La France dans le Top 3 mondial de l’enseignement supérieur

Le gouvernement vient de publier le classement 2021 de l’Academic Ranking of World Universities (ARWU), plus connu sous le nom de "classement de Shanghai", qui distingue les 1000 meilleures universités mondiales et où la France s’est illustrée en conservant sa troisième place.

Le gouvernement vient de publier le classement 2021 de l’Academic Ranking of World Universities (ARWU), plus connu sous le nom de « classement de Shanghai », qui distingue les 1000 meilleures universités mondiales et où la France s’est illustrée en conservant sa troisième place.

L’envie de faire rayonner le pays dans le monde entier

Frédérique Vidal, ministre de l’Enseignement supérieur, de la Recherche et de l’Innovation a tenu à saluer ce bon résultat, synonyme de reconnaissance mondiale de l’attractivité et du niveau d’excellence de l’enseignement prodigué dans les établissements scientifiques Français.

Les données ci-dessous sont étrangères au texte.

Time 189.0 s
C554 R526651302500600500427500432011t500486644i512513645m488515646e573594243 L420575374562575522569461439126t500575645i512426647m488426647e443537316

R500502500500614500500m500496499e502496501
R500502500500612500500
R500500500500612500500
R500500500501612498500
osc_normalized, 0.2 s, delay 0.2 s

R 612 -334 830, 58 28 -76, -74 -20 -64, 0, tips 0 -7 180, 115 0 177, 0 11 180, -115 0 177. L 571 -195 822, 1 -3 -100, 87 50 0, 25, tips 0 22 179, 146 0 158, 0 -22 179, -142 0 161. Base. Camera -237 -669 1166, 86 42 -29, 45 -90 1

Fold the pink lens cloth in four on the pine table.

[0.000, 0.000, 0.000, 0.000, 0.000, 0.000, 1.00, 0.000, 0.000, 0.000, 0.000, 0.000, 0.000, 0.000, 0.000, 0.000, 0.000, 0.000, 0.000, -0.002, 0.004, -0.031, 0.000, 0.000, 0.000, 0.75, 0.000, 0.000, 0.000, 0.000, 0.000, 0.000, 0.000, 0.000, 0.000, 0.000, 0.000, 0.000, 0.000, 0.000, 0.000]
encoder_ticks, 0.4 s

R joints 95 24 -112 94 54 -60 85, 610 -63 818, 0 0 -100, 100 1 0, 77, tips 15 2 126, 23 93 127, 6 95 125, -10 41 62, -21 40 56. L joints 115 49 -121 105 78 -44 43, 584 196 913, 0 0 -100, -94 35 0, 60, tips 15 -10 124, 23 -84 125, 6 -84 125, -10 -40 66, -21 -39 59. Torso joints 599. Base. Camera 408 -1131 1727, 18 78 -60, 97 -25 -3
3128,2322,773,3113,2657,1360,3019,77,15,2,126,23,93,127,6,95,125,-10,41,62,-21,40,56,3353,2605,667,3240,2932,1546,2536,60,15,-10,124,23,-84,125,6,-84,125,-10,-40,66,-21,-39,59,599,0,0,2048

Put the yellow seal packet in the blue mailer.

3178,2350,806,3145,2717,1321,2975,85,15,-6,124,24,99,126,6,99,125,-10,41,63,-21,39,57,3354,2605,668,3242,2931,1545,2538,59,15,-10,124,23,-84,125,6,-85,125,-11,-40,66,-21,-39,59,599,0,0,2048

La politique de regroupement des établissements instaurée en 2018 semble porter ses fruits, puisque 4 des universités françaises qui ont été primées dans le Top 100, ont adopté ce nouveau modèle d’organisation. C’est le cas de l’université Paris-Saclay, qui est passée du 14ème au 13ème rang mondial cette année, notamment grâce à sa remarquable distinction obtenue en mai dernier par le Classement thématique de Shangai, la plaçant 1ère mondiale dans la filière mathématique. À Paris également, l’université de la Sorbonne est désormais au 35ème rang mondial, après un gain de 4 places. Paris Sciences & Lettres ainsi que l’Université de Paris restent quant à elles respectivement dans le Top 50 et Top 100 mondial. Les universités de province ne sont pas en reste puisqu’il est à noter l’entrée au classement de l’INSA Toulouse et de la Montpellier Business School.

L’ambition affichée par le gouvernement est claire, il s’agit de faire rayonner la France à l’international, en incubant les prochaines générations de scientifiques du plus haut niveau mondial.

Les moyens donnés à cette ambition 

Ces excellents résultats viennent confirmer la bonne direction de la politique menée pour la recherche et l’enseignement supérieur en France. Cette dynamique de regroupement expérimental entre établissements sera renforcée avec la promulgation de la loi créant une planification pluriannuelle de la recherche.

Un fonds de 25 millions d’euros supplémentaires sera alloué sur les dix prochaines années, pour soutenir cette planification de la recherche, avec pour objectif de pérenniser les distinctions mondiales obtenues par la France. Cet investissement va dans le sens des ambitions communes des investissements d’avenir et du plan de relance (36 milliards d’euros), du programme de recherche Horizon Europe (95,5 milliards jusqu’en 2027) ainsi que des contrats de Plan État-Région.

La recherche et l’enseignement supérieur sont des enjeux stratégiques majeurs, que ce soit au niveau du rayonnement international qu’ils procurent mais également dans l’émergence de nouvelles technologies nécessaires à la transition écologique. L’État se dote de moyens importants en vue d’accroître sa compétitivité sur ce segment crucial.